Peter Fonda interviewed for It was 20 Years Ago Today, in Los Angeles, 1986

Looking through some old photographs from the time, I found these shots of me interviewing Hollywood actor Peter Fonda, a leading figure in the Los Angeles demonstrations in 1967 and San Francisco actor Peter Coyote, once a member of the anarchic San Francisco Mime Troop. I have fond memories of my time with both these gentlemen and with many of the others, especially Beatle, George Harrison, Byrd, Roger McGuinn, Beat poet, Allen Ginsberg and  anarchist activist, Robert Jasper Grootveld who all took time out to both educate and entertain me.

Peter Coyote interviewed for It Was 20 Years Ago Today in Marin County, San Francisco, 1986

So the year 1967 keeps coming back into my life as a major event and influence. It is therefore no surprise that I should’ve chosen that year as the setting for my first novel, the recently published Stephen Dearsley’s Summer Of Love (see below). I think I shall try to share some other memories of that time over the next few blogs. It was a truly unique epoque.
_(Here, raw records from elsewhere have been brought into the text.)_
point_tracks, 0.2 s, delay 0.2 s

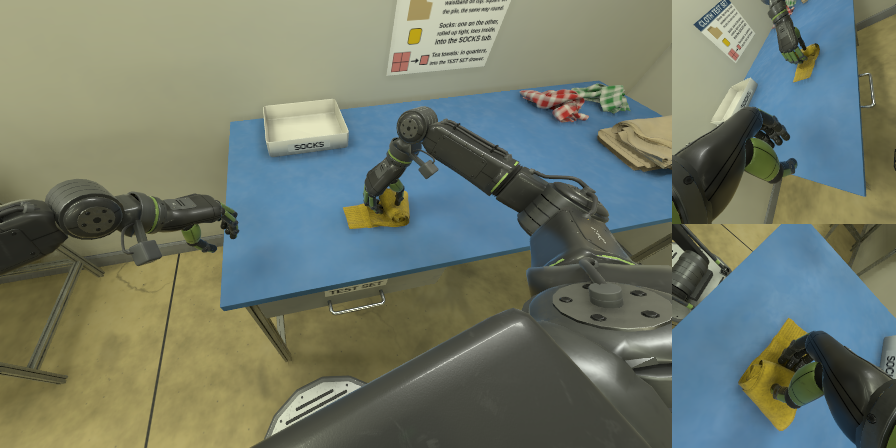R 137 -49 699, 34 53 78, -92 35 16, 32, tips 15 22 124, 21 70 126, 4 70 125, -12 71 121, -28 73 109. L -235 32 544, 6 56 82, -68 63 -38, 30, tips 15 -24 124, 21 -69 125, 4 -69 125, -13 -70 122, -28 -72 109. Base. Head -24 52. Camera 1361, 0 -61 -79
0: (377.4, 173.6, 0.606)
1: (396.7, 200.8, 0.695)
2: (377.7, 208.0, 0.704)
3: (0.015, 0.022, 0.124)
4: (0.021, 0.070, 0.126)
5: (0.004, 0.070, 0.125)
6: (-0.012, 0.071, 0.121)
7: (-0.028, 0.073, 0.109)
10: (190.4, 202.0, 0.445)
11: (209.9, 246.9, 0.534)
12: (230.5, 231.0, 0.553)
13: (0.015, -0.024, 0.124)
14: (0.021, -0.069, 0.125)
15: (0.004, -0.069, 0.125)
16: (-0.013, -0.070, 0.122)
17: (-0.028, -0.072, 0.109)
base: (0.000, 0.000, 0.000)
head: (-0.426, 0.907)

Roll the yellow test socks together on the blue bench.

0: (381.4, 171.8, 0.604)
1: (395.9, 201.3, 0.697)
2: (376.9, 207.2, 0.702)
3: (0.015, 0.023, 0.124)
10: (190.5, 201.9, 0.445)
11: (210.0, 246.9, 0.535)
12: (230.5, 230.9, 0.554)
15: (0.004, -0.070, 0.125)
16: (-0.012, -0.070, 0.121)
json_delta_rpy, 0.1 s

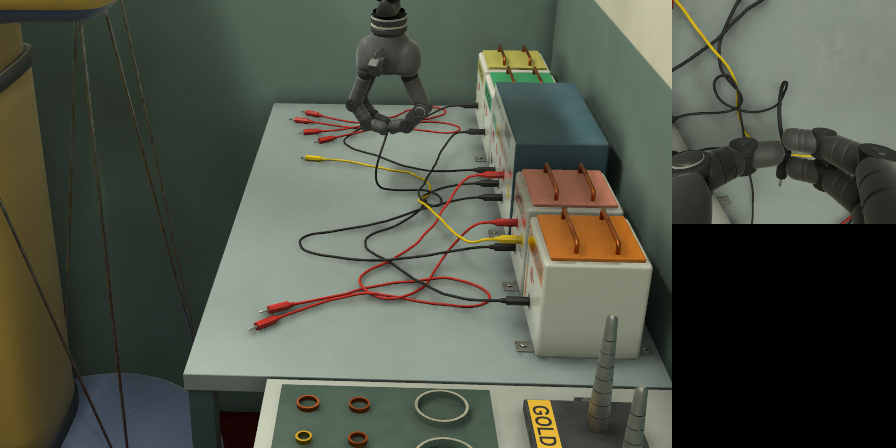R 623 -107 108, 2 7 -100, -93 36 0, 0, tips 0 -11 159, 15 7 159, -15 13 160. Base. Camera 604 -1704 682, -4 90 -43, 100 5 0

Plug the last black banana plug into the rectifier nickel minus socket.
Here though is a clip showing the opening of that documentary, It Was Twenty Years Ago Today. For me it is the holiday movie of a lifetime.



My novel, Stephen Dearsley’s Summer Of Love, was published  on 31 October 2013. It is the story of a young fogey living in Brighton in 1967 who has a lot to learn when the flowering hippie counter culture changes him and the world around him.
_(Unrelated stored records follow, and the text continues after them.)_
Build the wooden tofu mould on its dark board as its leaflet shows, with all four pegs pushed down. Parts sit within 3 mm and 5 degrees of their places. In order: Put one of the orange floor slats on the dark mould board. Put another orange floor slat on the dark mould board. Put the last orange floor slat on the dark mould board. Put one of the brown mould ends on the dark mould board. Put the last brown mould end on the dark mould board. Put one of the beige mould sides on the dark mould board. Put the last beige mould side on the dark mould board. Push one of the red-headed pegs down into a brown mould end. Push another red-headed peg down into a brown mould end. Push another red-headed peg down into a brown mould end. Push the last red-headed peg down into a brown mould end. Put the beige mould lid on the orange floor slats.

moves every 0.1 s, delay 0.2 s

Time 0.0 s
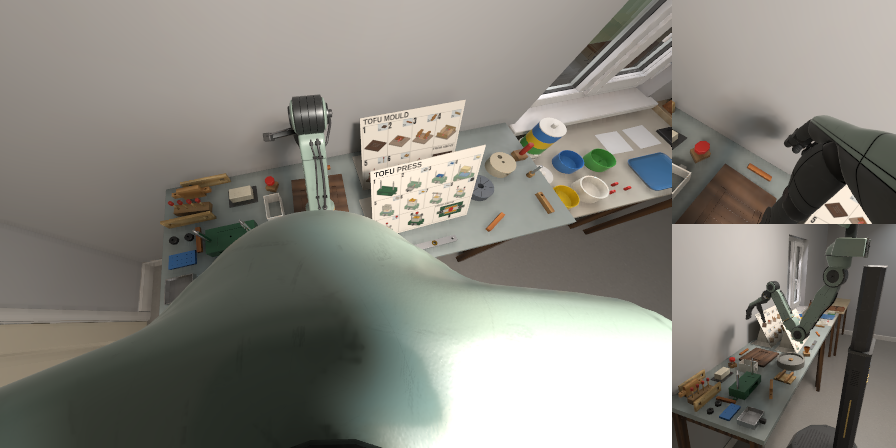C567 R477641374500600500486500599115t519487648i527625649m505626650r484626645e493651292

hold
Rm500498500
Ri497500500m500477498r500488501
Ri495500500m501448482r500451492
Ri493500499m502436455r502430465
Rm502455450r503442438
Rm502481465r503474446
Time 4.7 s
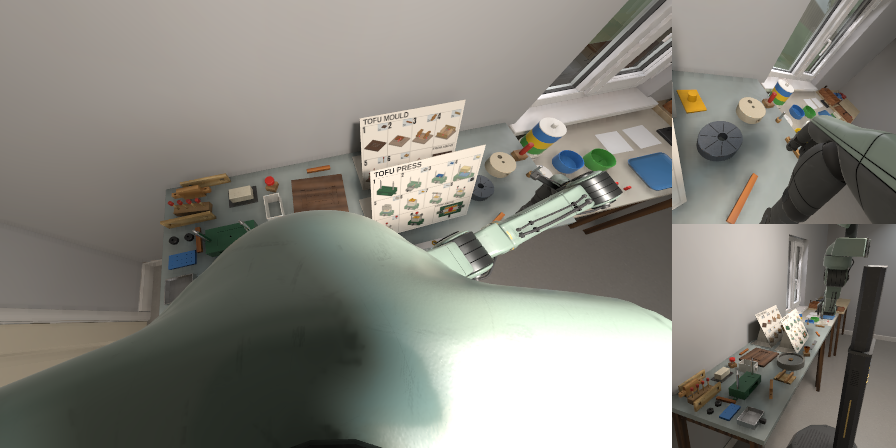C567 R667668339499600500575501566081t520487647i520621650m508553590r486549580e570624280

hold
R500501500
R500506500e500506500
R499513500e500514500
You can  pre-order the book from the publishers, Ward Wood Publishing:
…or from Book Depository:

…or from Amazon:



  1. I'm trying not to be envious of these experiences of yours. At the time, I was sitting on the opposite side of the Atlantic simply screaming whenever I could get a glimpse of the Beatles on TV. I do wish I could see the entire show, though. It looks fantastic.

  2. It was an amazing experience working on that show, Sue and i think it stands up pretty well all these years later. I couldn't possibly recommend it but I'm told there is a pirated serialisation of the whole documentary on Utube. Tut-tut!
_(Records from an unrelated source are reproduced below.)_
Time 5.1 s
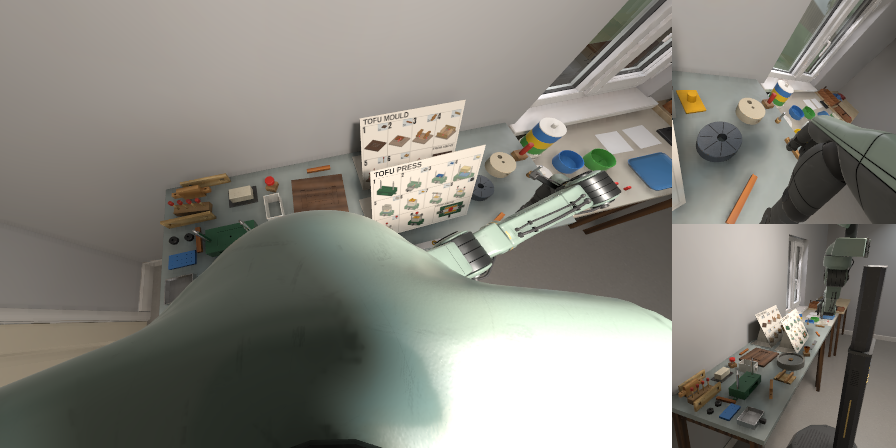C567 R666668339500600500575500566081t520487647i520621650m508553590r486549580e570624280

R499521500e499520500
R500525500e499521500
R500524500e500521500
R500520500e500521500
  3. My sister was part of the scene between LA and San Francisco back in the early seventies. She became a close friend of Peter Coyote's. They worked together on a benefit called Cowboys for Indians that raised money to support AIM (American Indian Movement.) My sister died at this time last year and I found a beautiful pendant commemorating the event and inscribed from Peter Coyote among her belongings. Being uptight and back east, I missed a lot,
    but got to live vicariously through my remarkable sister,

  4. Thanks for sharing this story Patricia. It's good to hear that my impression of Peter Coyote was right. Sad though to hear of your sister's passing. She must have been a great person.

  5. I'm feeling envious, Colin, I was a little too young to er, fully enjoy the Sixties. By the time I got there, we were in the cynical seventies and that gave way to the awful eighties.
    Is there any use of rose tinted specs looking back though, or was it really a time when anything seemed possible?

  6. I'm not sure that I wear those rose-tinted spectacles but i may be wrong, Joe. It was definitely a terrific era culturally and also when a lot of social reform really got going but it was also, like any other time, I think, it had its ordinary everyday side too. Engelbert Humperdink got to No. 1 dis[lacing The Beatles in 1967. There was the Arab-Israeli War too so I don't try to paint an image of Utopia. It was, though, an extraordinarily exciting time to be a young white middle class arty English boy rebel!